In a way, this post could also be seen as capturing the spirit of the holidays by reminiscing about the days of yore — looking back at one of the more exciting times in modern Haskell’s development, where competing composable streaming libraries were at the forefront of practical innovation. The dust has settled on that a bit, but it every time I think about composable streaming combinators, I do get a bit nostalgic :)

This post is written for an intermediate Haskell audience, and will assume you have a familiarity with monads and monadic interfaces, and also a little bit of experience with monad transformers. Note — there are many ways to arrive at the same result, but this post is more of a demonstration of a certain style and approach that has benefited my greatly in the past.

All of the code in this page can be found online at github!

## Dreaming of an Effectful Christmas

The goal here is to make a system of composable pipes that are “pull-based”, so we can process data as it is read in from IO only as we need it, and never do more work than we need to do up-front or leak memory when we stop using it.

So, the way I usually approach things like these is: “dress for the interface you want, not the one you have.” It involves:

1. Thinking of the m a you want and how you would want to combine it/use it.
2. Express the primitive actions of that thing
3. Use some sort of free structure or effects system to enhance that primitive with the interface you are looking for.

So, let’s imagine our type!

type Pipe i o m a = ...

where a Pipe i o m a represents a pipe component where:

• i: the type of the input the pipe expects from upstream
• o: the type of the output the pipe will be yielding upstream
• m: the monad that the underlying actions live in
• a: the overall result of the pipe once it has terminated.

One nice thing about this setup is that by picking different values for the type parameters, we can already get a nice classification for interesting subtypes:

1. If i is () (or universally quantified1) — a Pipe () o m a — it means that the pipe doesn’t ever expect any sort of information upstream, and so can be considered a “source” that keeps on churning out values.

2. If o is Void (or universally quantified) — a Pipe i Void m a — it means that the pipe will never yield anything downstream, because Void has no inhabitants that could possibly be yielded.

data Void

This means that it acts like a “sink” that will keep on eating i values without ever outputting anything downstream.
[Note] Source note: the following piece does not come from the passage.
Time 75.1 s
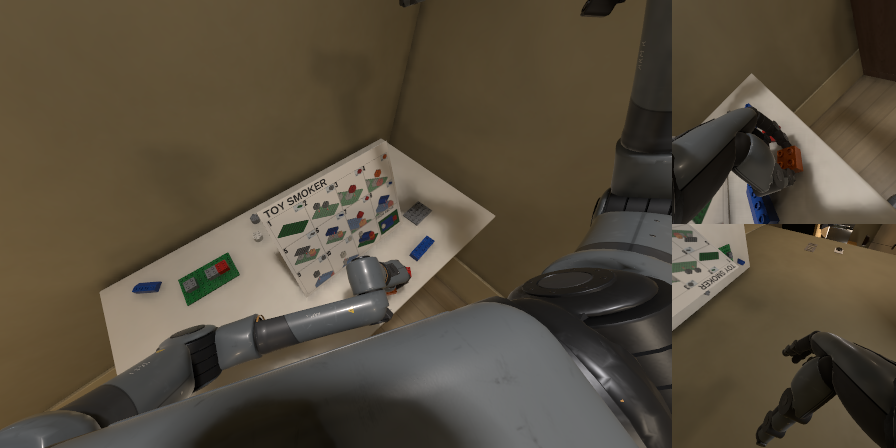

3. If i is () and o is Void (or they are both universally quantified), then the pipe doesn’t expect any sort of information upstream, and also won’t ever yield anything downstream… a Pipe () Void m a is just an m a! In the biz, we often call this an “effect”.

4. If a is Void (or universally quantified) — a Pipe i o m Void — it means that the pipe will never terminate, since Void has no inhabitants that could it could possibly produce upon termination.

To me, I think it embodies a lot of the nice principles about the “algebra” of types that can be used to reason with inputs and outputs. Plus, it allows us to unify sources, sinks, and non-terminating pipes all in one type!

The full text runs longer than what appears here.